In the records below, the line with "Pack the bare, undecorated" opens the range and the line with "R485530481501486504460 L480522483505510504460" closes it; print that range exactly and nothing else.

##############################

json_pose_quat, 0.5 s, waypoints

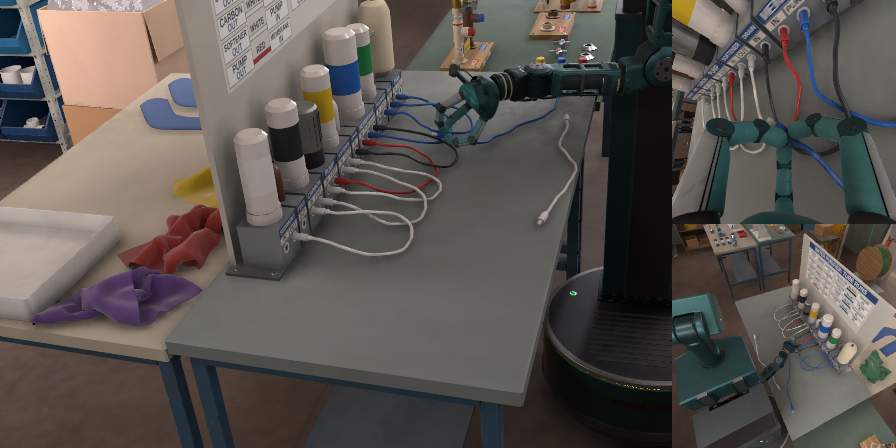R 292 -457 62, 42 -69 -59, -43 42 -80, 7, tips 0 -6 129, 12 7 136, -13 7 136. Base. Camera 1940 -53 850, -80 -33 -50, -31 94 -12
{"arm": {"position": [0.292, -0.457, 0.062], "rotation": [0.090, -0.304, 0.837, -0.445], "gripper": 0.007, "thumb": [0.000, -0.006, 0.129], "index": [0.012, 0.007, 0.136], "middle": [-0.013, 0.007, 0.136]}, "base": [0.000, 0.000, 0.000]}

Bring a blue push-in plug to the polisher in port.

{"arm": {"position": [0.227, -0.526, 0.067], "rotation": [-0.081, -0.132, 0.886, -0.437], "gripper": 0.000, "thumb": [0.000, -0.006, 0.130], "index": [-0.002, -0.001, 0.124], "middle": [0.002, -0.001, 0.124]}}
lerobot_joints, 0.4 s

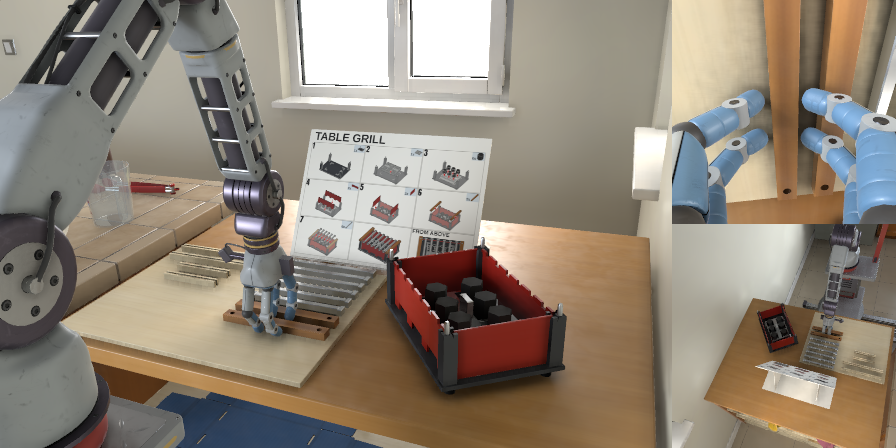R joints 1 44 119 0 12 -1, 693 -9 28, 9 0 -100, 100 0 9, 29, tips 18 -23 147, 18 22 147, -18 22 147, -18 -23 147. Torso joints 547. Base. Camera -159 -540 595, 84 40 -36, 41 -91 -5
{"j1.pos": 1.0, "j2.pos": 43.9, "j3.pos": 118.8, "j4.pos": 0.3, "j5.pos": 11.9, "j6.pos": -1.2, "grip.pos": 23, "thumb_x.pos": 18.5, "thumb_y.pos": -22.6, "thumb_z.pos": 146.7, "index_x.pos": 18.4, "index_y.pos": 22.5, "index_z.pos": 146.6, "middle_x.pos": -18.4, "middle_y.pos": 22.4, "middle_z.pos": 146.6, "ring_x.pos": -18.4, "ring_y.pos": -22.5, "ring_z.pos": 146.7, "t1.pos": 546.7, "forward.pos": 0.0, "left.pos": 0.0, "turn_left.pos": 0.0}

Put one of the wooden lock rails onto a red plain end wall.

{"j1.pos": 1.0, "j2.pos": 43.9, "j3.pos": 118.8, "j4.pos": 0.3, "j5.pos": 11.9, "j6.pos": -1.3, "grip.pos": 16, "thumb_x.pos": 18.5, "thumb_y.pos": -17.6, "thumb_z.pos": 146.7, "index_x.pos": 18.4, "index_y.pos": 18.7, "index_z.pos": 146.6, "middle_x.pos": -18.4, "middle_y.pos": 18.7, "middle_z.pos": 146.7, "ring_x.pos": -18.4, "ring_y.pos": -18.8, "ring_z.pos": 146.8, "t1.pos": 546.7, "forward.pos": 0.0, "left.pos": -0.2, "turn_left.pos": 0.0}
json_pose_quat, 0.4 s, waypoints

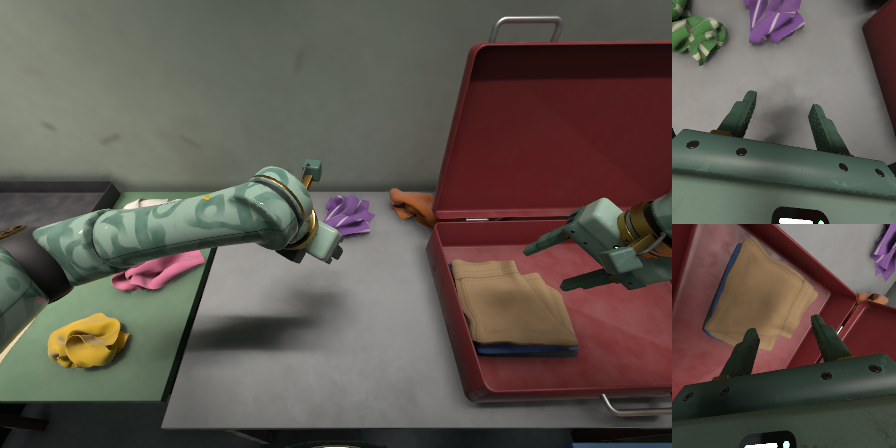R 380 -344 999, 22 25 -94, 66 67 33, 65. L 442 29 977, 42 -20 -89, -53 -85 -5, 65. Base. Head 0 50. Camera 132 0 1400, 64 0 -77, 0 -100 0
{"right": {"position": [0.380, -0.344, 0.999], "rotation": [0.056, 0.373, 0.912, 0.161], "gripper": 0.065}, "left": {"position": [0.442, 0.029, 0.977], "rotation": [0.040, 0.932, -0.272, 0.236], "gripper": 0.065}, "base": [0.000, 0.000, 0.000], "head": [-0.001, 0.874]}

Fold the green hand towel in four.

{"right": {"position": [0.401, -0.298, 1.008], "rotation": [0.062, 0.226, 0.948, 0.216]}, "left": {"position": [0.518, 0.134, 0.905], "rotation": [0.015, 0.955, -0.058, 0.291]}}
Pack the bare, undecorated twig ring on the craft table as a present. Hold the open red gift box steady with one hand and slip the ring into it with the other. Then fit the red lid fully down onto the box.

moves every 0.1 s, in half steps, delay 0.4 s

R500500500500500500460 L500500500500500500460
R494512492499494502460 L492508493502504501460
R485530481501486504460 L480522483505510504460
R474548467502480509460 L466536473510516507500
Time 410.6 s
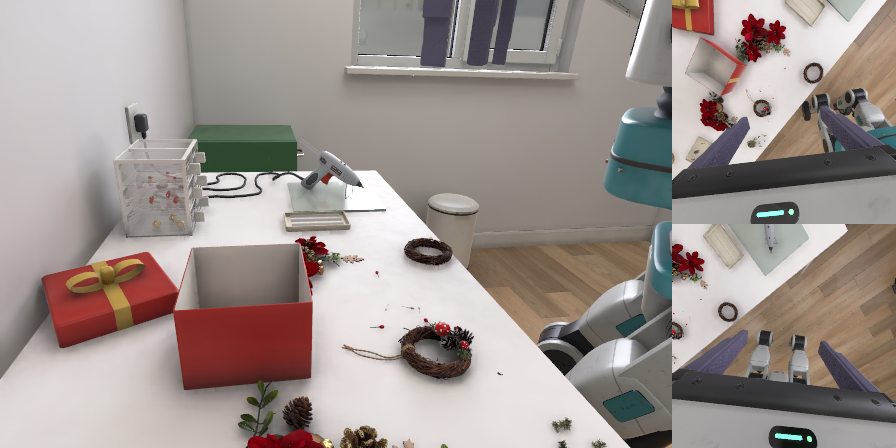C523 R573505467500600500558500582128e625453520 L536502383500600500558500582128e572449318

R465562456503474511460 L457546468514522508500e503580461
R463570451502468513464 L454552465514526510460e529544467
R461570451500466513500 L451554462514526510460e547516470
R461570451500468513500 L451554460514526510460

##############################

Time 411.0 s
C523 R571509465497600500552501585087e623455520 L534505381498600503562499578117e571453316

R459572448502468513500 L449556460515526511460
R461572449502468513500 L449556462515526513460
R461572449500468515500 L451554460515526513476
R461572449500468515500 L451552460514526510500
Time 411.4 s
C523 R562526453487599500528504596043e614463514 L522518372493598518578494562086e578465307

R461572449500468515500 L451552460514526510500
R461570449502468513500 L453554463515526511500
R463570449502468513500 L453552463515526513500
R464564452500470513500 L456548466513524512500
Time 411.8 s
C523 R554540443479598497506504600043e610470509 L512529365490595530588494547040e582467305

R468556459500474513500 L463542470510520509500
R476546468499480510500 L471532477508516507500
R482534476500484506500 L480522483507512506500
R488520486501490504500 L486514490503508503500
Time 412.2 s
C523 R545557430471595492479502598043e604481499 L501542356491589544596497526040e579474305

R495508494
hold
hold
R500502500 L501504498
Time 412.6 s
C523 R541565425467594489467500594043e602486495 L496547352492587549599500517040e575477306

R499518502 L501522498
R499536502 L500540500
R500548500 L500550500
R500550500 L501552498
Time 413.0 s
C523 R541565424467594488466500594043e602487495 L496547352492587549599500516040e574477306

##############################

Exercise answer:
Pack the bare, undecorated twig ring on the craft table as a present. Hold the open red gift box steady with one hand and slip the ring into it with the other. Then fit the red lid fully down onto the box.

moves every 0.1 s, in half steps, delay 0.4 s

R500500500500500500460 L500500500500500500460
R494512492499494502460 L492508493502504501460
R485530481501486504460 L480522483505510504460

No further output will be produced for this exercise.